It leaves Mr. Ingersoll free to speak his thought at the bar of his conscience, before the bar of his fellow-man, but it holds him in the inevitable grip of absolute responsibility for every light word idly spoken.
God grant that he may use that power so that he can face that responsibility at the last!
It leaves to every churchman liberty to believe and stand by his church according to his own conviction.
It stands for this; the absolute liberty of each individual man to think, to write, to speak, to act, according to the best light within him; limited as to his fellows, by the condition that he shall not use that liberty so as to injure them; limited in the other direction, by those tremendous laws which are laws in spite of all rhetoric, and in spite of all logic.
If I put my finger into the fire, that fire burns. If I do a wrong, that wrong remains. If I hurt my neighbor, the wrong reacts upon myself. If I would try to escape what you call judgment, what you call penalty, I cannot escape the working of the inevitable-law that follows a cause by effect; I cannot escape that inevitable law—not the creation of some dark monster flashing through the skies—but, as I believe, the beneficent creation which puts into the spiritual life the same control of law that guides the material life, which wisely makes me responsible, that in the solemnity of that responsibility I am bound to lift my brother up and never to drag my brother down.
REPLY OF COLONEL INGERSOLL.
The first gentleman who replied to me took the ground boldly that expression is not free—that no man has the right to express his real thoughts—and I suppose that he acted in accordance with that idea. How are you to know whether he thought a solitary thing that he said, or not? How is it possible for us to ascertain whether he is simply the mouthpiece of some other? Whether he is a free man, or whether he says that which he does not believe, it is impossible for us to ascertain.
He tells you that I am about to take away the religion of your mothers. I have heard that said a great many times. No doubt Mr. Coudert has the religion of his mother, and judging from the argument he made, his mother knew at least as much about these questions as her son.

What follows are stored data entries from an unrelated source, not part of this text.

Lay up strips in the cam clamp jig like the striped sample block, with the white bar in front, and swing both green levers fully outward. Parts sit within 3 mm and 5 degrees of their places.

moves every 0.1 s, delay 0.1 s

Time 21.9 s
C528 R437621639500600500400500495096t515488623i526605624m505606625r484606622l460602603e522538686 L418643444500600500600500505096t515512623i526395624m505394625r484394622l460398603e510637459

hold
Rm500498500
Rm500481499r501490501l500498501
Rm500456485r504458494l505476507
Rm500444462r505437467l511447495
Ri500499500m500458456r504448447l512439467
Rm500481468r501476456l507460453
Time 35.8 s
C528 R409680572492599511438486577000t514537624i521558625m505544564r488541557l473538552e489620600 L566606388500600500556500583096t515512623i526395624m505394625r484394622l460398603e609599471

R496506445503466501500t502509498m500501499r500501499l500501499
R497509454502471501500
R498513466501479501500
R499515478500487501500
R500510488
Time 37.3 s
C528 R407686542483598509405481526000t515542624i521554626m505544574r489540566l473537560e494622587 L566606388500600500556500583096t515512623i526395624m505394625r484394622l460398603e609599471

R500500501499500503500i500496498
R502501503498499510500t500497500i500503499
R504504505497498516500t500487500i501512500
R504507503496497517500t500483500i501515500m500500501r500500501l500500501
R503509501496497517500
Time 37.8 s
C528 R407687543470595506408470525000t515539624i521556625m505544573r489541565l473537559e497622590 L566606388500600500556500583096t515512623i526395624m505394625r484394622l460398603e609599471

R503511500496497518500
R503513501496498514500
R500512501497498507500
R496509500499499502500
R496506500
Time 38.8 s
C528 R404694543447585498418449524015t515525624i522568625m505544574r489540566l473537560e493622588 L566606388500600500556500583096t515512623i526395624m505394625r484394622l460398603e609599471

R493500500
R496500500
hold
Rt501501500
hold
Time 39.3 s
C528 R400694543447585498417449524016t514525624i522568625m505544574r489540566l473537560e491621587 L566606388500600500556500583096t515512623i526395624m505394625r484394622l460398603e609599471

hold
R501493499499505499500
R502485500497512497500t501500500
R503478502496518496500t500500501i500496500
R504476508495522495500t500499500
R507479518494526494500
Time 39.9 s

I believe that every good father and good mother wants to see the son and the daughter climb higher upon the great and splendid mount of thought than they reached.
You never can honor your father by going around swearing to his mistakes. You never can honor your mother by saying that ignorance is blessed because she did not know everything. I want to honor my parents by finding out more than they did.
There is another thing that I was a little astonished at—that Mr. Coudert, knowing that he would be in eternal felicity with his harp in his hand, seeing me in the world of the damned, could yet grow envious here to-night at my imaginary monument.